Tecniche di esecuzione diverse per Windows e macOS
Gli attacchi InstallFix utilizzano approcci leggermente differenti a seconda del sistema operativo della vittima. Nel caso dei sistemi macOS, i comandi malevoli contengono istruzioni codificate in base64 che scaricano e avviano un binario remoto da domini controllati dagli attaccanti.
Nei sistemi Windows, invece, l’attacco sfrutta l’utility di sistema mshta.exe per recuperare il malware remoto. L’esecuzione del payload coinvolge anche processi di sistema come conhost.exe, utilizzati per supportare l’avvio del codice malevolo.
L’utilizzo di strumenti legittimi già presenti nel sistema operativo consente agli aggressori di ridurre i segnali di anomalia e aumentare le probabilità di successo dell’infezione.
Una nuova superficie di attacco per l’ecosistema DevOps
Le campagne InstallFix evidenziano una debolezza strutturale nell’ecosistema degli strumenti per sviluppatori. La fiducia implicita nei comandi pubblicati online, unita alla diffusione di piattaforme di distribuzione automatica del software, crea una superficie d’attacco ampia e difficile da controllare.

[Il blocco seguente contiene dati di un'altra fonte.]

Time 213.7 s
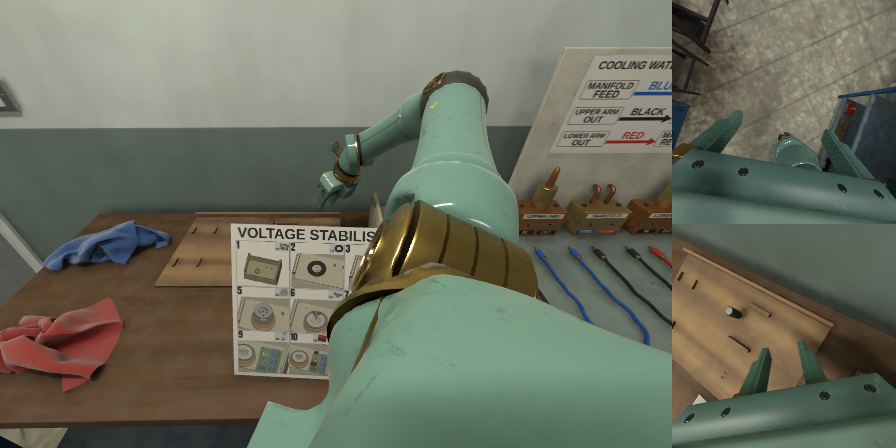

La combinazione di siti clonati, risultati sponsorizzati nei motori di ricerca e comandi di installazione automatica rende questi attacchi particolarmente credibili anche per utenti esperti. Il fatto che l’infezione avvenga tramite un comando eseguito manualmente dall’utente complica ulteriormente l’individuazione dell’attacco.
Per questo motivo, i ricercatori raccomandano di ottenere le istruzioni di installazione esclusivamente dai siti ufficiali dei produttori software, evitando i risultati sponsorizzzati dei motori di ricerca e verificando sempre il contenuto degli script prima di eseguirli. Salvare tra i preferiti i portali di download ufficiali degli strumenti utilizzati più frequentemente può rappresentare una misura semplice ma efficace per ridurre il rischio.